The first gent is a square solid type with a shiny suit and hard-boiled eyes. He shows us a badge. “The game’s up, boys,” he smirks. “You fixed your last race.”

“We fixed nothin’,” Nifty says with real indignation.

“Sure, sure,” the cop says and puts the gun away. “We know all about it.” He winks at the other one. “Which one of you big brains has got the dime store ring?”

Nifty sags a little and the cop frisks me and finds the ring box in two seconds flat. “You’re the guys, all right.” He tosses the box in the wastebasket. Then he goes over me again, real thorough. He frowns at me, then he frisks Nifty. The other cop puts the phone down and comes over to give his pal a hand.

“Where’s the dough?” the second cop says.

“What dough?” Nifty is looking at me in a funny way.

“Come on, we got a sure tip,” the first cop says kind of annoyed. “You guys fixed that sixty-to-one longshot today, and now it’s payoff time. Make it easy on yourselves.
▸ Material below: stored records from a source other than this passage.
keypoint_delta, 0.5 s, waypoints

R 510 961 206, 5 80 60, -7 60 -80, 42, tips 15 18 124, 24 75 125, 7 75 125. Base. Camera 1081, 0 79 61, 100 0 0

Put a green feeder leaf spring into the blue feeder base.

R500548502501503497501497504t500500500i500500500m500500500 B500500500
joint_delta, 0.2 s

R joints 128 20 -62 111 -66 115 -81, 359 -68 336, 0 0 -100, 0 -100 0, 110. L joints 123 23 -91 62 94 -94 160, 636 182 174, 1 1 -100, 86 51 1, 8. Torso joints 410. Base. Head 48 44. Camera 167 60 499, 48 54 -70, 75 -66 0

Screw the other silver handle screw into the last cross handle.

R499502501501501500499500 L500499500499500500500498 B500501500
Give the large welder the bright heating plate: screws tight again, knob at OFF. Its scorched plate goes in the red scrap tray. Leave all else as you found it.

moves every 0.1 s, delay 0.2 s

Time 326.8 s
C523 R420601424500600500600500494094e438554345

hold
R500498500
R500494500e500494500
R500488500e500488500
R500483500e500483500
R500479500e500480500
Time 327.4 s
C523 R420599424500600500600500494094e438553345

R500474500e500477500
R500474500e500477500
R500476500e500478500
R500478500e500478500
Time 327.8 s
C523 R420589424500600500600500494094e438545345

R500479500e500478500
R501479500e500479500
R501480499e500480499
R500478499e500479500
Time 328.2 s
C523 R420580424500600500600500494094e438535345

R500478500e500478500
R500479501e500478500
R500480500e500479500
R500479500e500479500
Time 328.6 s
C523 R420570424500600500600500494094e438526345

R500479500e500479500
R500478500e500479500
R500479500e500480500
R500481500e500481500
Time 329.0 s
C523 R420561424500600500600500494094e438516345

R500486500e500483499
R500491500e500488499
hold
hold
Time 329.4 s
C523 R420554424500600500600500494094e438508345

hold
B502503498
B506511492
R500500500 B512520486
Where’s the dough?”

“You sure got us wrong. We ain’t got no dough,” Nifty says, still looking at me.

The two cops go to work. They make us strip, and even rip apart our shoes. But they don’t find the five C-notes, and they ain’t too happy about it.

Nifty tells them about Loopy and the ring like it’s all a gag, and finally his shill face gets to them. I can see they are beginning to believe him.

They keep us there two hours but finally they give up. When they leave we are trying to get dressed again.

“That’s what it was,” I say. “Loopy give us a come-on with that ring box malarkey. That wasn’t what we were deliverin’ — it was the five hunnerd bucks. And we were deliverin’ the dough to them cops.”

“Whaddaya mean, deliverin’ the dough to the cops?”

“We didn’t fix no race, huh? Loopy fixed it. He figured to pay off his protection and get us run out of the state at the same time.”

“Pretty slick,” Nifty says. He gives me a hard stare. “Only where’s the dough?”

“You sound like a cop,” I tell him. I go over to the wastebasket. “Last night I put it in this here box.”